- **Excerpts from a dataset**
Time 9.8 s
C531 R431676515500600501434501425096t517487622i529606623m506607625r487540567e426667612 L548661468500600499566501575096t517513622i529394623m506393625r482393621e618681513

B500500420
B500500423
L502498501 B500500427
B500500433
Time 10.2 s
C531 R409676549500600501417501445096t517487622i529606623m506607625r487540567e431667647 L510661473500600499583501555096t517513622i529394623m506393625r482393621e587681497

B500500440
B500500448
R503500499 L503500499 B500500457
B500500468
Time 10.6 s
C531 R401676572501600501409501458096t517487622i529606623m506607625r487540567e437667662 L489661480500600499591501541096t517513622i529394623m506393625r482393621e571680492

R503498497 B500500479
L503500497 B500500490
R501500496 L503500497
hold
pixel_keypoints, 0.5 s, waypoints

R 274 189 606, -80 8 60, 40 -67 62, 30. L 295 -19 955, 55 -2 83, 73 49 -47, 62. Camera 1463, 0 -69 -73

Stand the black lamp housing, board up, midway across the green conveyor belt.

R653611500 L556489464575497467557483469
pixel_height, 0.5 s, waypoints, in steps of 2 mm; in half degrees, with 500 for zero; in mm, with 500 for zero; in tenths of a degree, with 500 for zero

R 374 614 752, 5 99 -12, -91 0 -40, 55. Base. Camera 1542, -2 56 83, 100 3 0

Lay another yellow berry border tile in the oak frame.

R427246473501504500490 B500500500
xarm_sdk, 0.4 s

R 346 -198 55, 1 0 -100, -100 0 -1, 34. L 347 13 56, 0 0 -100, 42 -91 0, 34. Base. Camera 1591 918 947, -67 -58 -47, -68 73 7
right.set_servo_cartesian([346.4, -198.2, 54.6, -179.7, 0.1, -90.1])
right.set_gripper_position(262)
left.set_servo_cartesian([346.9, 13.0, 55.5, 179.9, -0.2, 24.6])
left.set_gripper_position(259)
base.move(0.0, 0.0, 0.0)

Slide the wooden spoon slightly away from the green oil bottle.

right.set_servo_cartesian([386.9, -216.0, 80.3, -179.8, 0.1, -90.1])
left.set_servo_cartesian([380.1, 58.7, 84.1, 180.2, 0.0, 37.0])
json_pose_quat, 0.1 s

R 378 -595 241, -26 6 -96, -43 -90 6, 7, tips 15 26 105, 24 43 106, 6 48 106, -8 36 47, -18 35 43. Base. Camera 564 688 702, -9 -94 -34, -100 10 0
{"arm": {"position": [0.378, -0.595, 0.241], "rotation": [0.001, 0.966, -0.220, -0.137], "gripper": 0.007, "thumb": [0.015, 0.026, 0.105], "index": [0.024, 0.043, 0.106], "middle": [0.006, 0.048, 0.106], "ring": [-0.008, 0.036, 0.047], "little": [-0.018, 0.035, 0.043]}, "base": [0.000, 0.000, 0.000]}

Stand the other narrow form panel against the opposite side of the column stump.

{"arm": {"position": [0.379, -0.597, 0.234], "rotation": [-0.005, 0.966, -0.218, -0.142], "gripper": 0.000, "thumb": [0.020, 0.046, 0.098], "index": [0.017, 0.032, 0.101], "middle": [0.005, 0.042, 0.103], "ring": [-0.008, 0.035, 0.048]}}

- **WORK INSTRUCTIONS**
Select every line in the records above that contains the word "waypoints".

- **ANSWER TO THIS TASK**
pixel_keypoints, 0.5 s, waypoints
pixel_height, 0.5 s, waypoints, in steps of 2 mm; in half degrees, with 500 for zero; in mm, with 500 for zero; in tenths of a degree, with 500 for zero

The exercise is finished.